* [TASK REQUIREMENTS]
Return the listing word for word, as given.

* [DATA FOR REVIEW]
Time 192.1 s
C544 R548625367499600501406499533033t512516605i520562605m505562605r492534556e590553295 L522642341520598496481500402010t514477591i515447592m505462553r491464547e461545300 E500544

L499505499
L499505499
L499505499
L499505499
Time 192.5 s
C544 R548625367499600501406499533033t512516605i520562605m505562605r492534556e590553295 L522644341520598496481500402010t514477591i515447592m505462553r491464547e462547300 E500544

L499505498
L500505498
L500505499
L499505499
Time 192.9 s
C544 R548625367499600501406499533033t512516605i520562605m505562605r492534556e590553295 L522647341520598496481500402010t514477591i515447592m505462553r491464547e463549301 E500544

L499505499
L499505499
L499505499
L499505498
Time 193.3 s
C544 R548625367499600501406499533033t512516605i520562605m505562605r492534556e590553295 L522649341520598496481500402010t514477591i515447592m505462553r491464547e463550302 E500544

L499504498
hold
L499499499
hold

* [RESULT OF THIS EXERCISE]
Time 192.1 s
C544 R548625367499600501406499533033t512516605i520562605m505562605r492534556e590553295 L522642341520598496481500402010t514477591i515447592m505462553r491464547e461545300 E500544

L499505499
L499505499
L499505499
L499505499
Time 192.5 s
C544 R548625367499600501406499533033t512516605i520562605m505562605r492534556e590553295 L522644341520598496481500402010t514477591i515447592m505462553r491464547e462547300 E500544

L499505498
L500505498
L500505499
L499505499
Time 192.9 s
C544 R548625367499600501406499533033t512516605i520562605m505562605r492534556e590553295 L522647341520598496481500402010t514477591i515447592m505462553r491464547e463549301 E500544

L499505499
L499505499
L499505499
L499505498
Time 193.3 s
C544 R548625367499600501406499533033t512516605i520562605m505562605r492534556e590553295 L522649341520598496481500402010t514477591i515447592m505462553r491464547e463550302 E500544

L499504498
hold
L499499499
hold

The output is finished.